Ce que la vieille femme a vu après m’avoir crié dessus a changé sa vision des gens pour toujours

Le métro du soir était rempli d’une agitation familière : des sacs serrés contre les poitrines, des écouteurs enfoncés dans les oreilles, des gens qui tentaient de garder l’équilibre pendant les arrêts brusques.

Moi, je ne voulais qu’une chose : rentrer chez moi après une nouvelle séance de chimiothérapie. Mon corps me lançait de partout, ma tête tournait, et mes paupières devenaient lourdes.

Dans tout le wagon, il n’y avait qu’une seule place libre — celle où j’étais assise.

À la station suivante, une femme âgée monta. Elle regarda autour d’elle, repéra ma place et s’approcha immédiatement. Son visage se crispa d’agacement avant même qu’elle n’ouvre la bouche.

— La jeunesse aujourd’hui, c’est une honte ! cria-t-elle d’une voix perçante qui fit retourner plusieurs personnes. Assise là comme une princesse ! Aucun respect pour les aînés !

Je levai les yeux, épuisée, cherchant mes mots. Mais elle ne me laissa pas le temps de répondre. Les insultes se succédaient, plus blessantes les unes que les autres.

Les autres passagers observaient, silencieux, sans intervenir. Je sentis une boule se former dans ma gorge — pas parce qu’elle criait, mais parce que je n’avais plus l’énergie de me défendre.

Je murmurai :

— Excusez-moi… j’ai eu un traitement aujourd’hui… je ne me sens pas bien…

Elle m’interrompit aussitôt, encore plus furieuse.

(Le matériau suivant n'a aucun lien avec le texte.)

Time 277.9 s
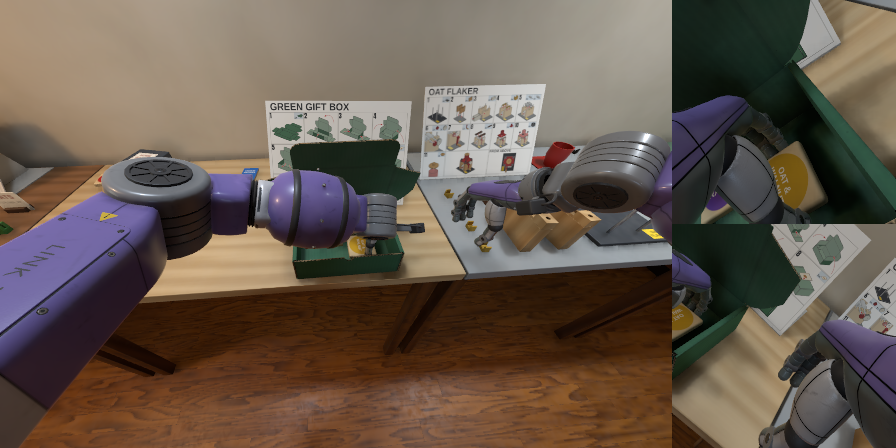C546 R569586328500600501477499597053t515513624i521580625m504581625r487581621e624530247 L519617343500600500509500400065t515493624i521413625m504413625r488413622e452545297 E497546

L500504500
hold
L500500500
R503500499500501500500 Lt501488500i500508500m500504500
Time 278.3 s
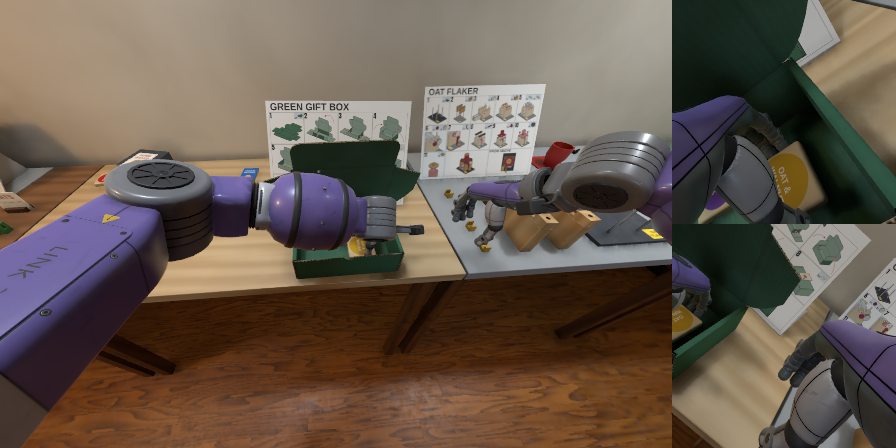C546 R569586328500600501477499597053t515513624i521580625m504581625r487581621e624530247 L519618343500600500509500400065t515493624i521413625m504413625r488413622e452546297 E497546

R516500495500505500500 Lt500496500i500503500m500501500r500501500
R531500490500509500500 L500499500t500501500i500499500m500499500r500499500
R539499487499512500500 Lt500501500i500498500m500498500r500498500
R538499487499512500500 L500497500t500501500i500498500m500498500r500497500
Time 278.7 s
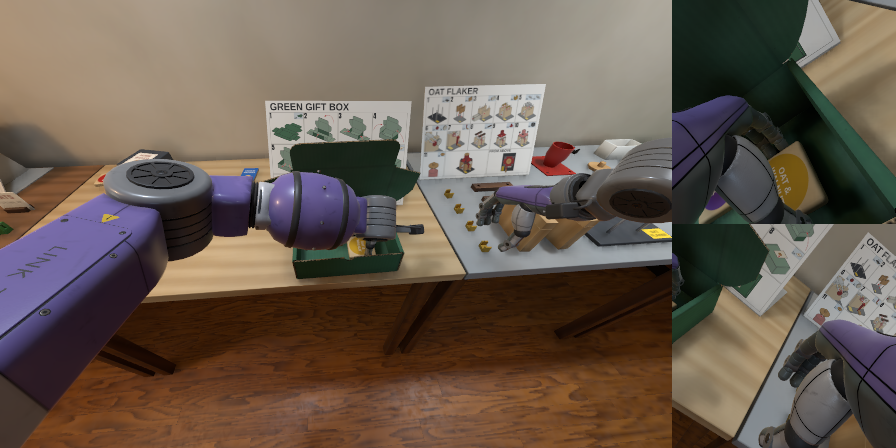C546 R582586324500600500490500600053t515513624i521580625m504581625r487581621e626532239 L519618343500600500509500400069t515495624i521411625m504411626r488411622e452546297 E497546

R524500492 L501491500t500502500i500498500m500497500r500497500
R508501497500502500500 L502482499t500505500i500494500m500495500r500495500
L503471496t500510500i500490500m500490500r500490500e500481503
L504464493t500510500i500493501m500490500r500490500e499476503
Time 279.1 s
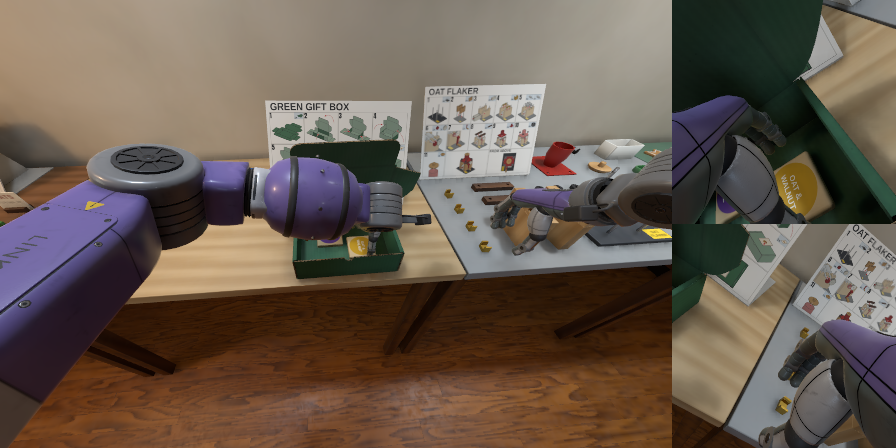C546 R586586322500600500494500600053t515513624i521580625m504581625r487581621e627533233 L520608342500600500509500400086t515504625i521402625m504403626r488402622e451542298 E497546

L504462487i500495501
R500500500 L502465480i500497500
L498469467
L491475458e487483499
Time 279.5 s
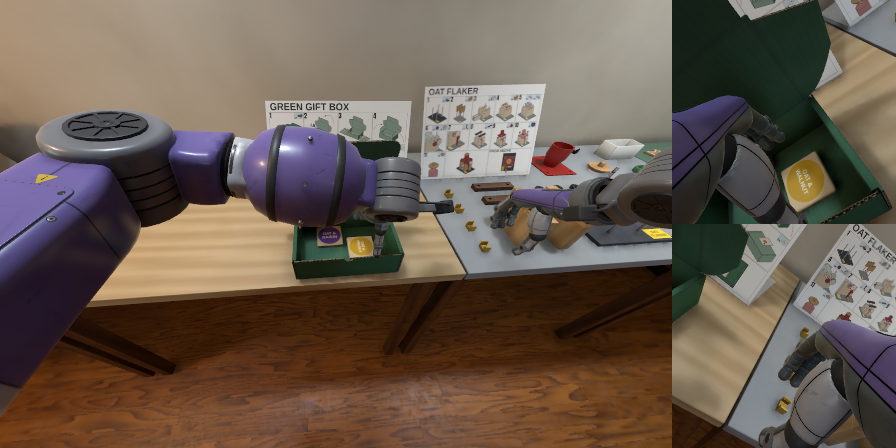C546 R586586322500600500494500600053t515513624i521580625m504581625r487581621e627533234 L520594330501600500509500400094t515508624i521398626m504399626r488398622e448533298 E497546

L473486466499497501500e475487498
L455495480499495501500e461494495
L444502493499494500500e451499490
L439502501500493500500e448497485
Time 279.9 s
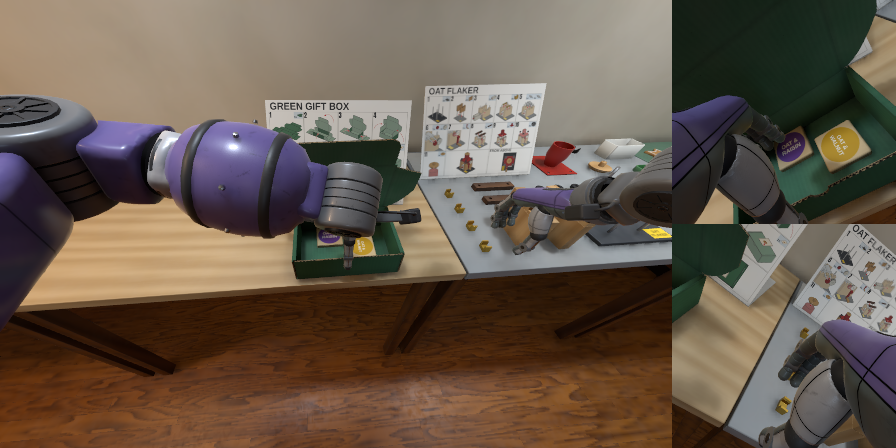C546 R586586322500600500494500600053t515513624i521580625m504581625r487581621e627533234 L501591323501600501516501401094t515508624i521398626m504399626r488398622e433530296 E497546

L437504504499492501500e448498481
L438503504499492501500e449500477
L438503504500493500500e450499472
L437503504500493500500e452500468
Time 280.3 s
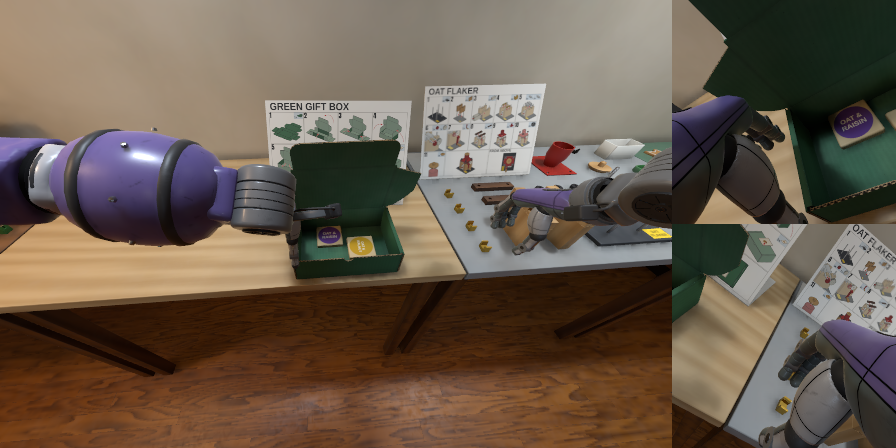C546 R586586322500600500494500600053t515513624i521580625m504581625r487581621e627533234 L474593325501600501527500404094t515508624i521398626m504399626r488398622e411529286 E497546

— Un traitement, bien sûr ! Quelle excuse facile ! Moi aussi je souffre, mais je reste debout ! Allez, laisse ta place !

Ce qui se produisit ensuite la prit complètement de court.

Un jeune homme, debout à côté de moi, intervint d’une voix ferme :

— Ça suffit ! Vous ne savez même pas pourquoi elle est assise ! Elle rentre d’une séance de chimiothérapie. Vous voulez que je vous montre son bracelet médical ?

Je sursautai. Il avait remarqué le bracelet en plastique que l’hôpital avait oublié de retirer. Il en désigna le motif clair sur mon poignet. La femme pâlit instantanément, comme si on venait de lui retirer toute son arrogance.

— Je… je ne savais pas… murmura-t-elle. Je suis désolée, ma petite… Je croyais…

— Justement, dit le jeune homme calmement, on demande avant de juger.

La vieille femme baissa la tête, tremblante. Autour de nous, les passagers reprenaient vie : certains hochaient la tête, d’autres murmuraient des mots d’approbation. Un homme derrière moi se leva pour me laisser sa place.

— Asseyez-vous, mademoiselle. Ne vous inquiétez pas.

Je lui souris faiblement et le remerciai. La vieille femme, elle, répétait :

— Pardonne-moi… j’ai eu tort…

Je hochai simplement la tête. Je n’avais ni colère ni rancune — juste une profonde fatigue. Parfois, il faut voir la souffrance d’un autre pour se rappeler d’être humain.

En sortant à ma station, le jeune homme me dit :

— Prenez soin de vous. Et souvenez-vous : tout le monde n’est pas indifférent.

Pour la première fois de la journée, je souris vraiment.